Partnerships / Acquisitions

Google Buys Smart-Glasses Maker North For A Reported $180M

Google Buys North Smart Glasses Maker

Google’s parent, Alphabet Inc., confirmed on Tuesday (June 30) that it has purchased North, the Canadian startup best known for Focals, its $600 smart glasses. 

Terms were not disclosed, but The Globe and Mail reported the deal was worth about $180 million.

“North’s technical expertise will help as we continue to invest in our hardware efforts and ambient computing future,” Rick Osterloh, Google’s senior vice president of devices and services, wrote on the company’s blog. 

He said Google is building toward a future where all devices just work together and technology fades into the background. “We call this ambient computing,” Osterloh wrote. 

For North’s employees, it won’t be much of an inconvenience. They'll join the Google team in Canada’s Twin Cities, Kitchener-Waterloo, North’s hometown, Osterloh wrote.

North Co-founders Stephen Lake, Matthew Bailey and Aaron Grant said the acquisition is a good fit and, importantly, they’re staying in Kitchener-Waterloo.

“Over the last while, it became clear that aligning with Google would significantly advance our shared vision,” they wrote on North’s blog. “We are looking forward to remaining in the region with Google.”

Despite dropping the price of its Focals to $600 last year from the original $1,000, North had reportedly sold very few pairs, The Globe and Mail reported. A source told them it was unlikely that the company sold more than 1,000 pairs since its launch in late 2018. 

Focals is an augmented reality (AR) device that supports notifications from Android devices.
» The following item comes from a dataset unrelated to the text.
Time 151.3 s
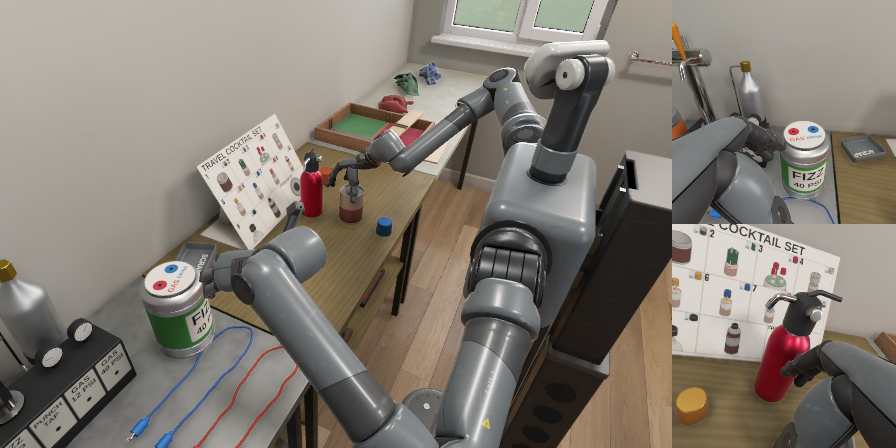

Compared to Google Glass, North’s smart glasses let Android users access any actions in their phone’s notification center, such as answering emails, retweeting and getting play-by-play sports updates.

When Google Glass launched in 2013, the expensive device was glitchy, had a short battery life and was described by some as “dorky looking.” Google Glass was later abandoned by Google.

But the report noted that just because something didn’t work six years ago doesn’t mean it can never succeed. North is convinced that its smart specs deserve a second run at greatness.